Smith in Glasgow knows what Dr. Jones in Indianapolis is talking about when she describes the results of a “paired associates” test in a research paper. Without that lingua franca, no field could build a foundation of agreed-upon findings. Researchers would be following their own intuitions, inventing their own tests and tools, creating a swarm of results that might, or might not, be related to one another.
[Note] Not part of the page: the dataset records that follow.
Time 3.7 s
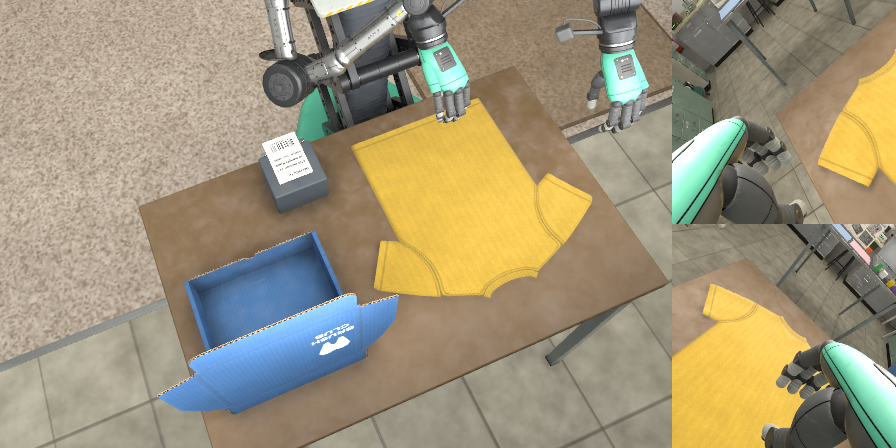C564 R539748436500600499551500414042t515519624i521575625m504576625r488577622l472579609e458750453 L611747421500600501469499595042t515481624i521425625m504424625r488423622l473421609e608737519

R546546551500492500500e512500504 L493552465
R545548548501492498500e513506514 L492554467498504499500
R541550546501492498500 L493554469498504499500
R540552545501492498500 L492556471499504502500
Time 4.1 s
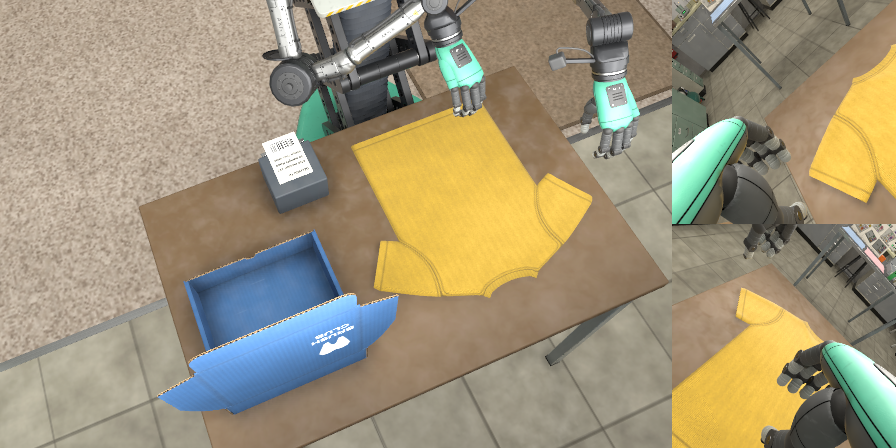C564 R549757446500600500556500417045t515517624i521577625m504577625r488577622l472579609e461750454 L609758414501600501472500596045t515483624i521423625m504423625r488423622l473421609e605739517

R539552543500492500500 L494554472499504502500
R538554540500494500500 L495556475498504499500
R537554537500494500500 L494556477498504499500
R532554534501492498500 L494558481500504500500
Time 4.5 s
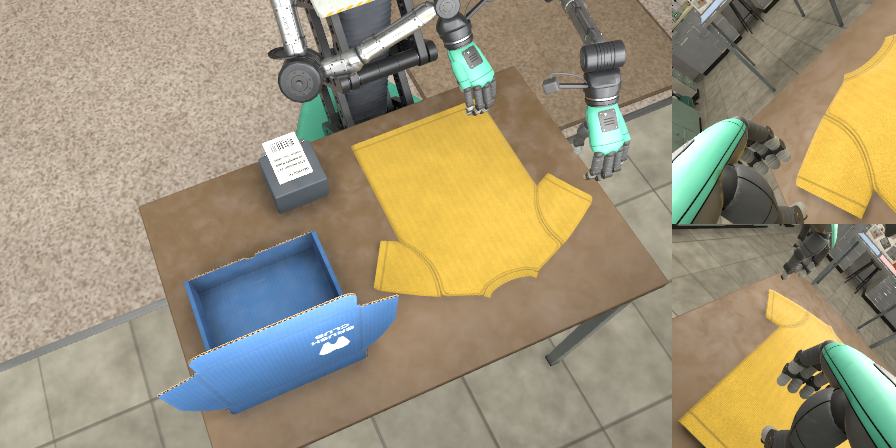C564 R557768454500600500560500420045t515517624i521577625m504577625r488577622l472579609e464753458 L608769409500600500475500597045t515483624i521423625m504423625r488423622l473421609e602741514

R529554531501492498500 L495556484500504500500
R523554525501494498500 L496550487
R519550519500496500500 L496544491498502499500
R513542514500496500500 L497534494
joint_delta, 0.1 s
  That tradition can be binding, however, and it kept the spacing effect under wraps, confined for decades to discussion in arcane journals. Breaking that confinement took, to varying degrees, the social upheaval caused by the Vietnam War, the work of a dogged Polish teenager, and the frustration of a senior researcher who said, essentially, How can I use this in my own life? That’s a question we all should ask of any science purporting to improve learning, and it helped transform the spacing effect from a lab curiosity to something we can actually exploit.

  • • •

  We’ve already met Hermann Ebbinghaus, the man who gave learning science its first language. That language was nonsense syllables, and Ebbinghaus spent much of his adult life inventing them, reshuffling them, arranging them into short lists, long lists, studying those lists for fifteen minutes, a half hour, longer, then turning around and testing himself, carefully checking each test against the original list and study duration. He kept intricate records, logged everything into equations, doubled back and checked those equations, and then reloaded and tried different schedules of memorization—including spaced study. He found that he could learn a list of twelve syllables, repeating them flawlessly, if he performed sixty-eight repetitions on one day and seven more on the next. Yet he could do just as well with only thirty-eight repetitions total if they were spaced out over three days. “With any considerable number of repetitions,” he wrote, “a suitable distribution of them over a space of time is decidedly more advantageous than the massing of them at a single time.” It was the field’s founder, then, who discovered the power of spacing.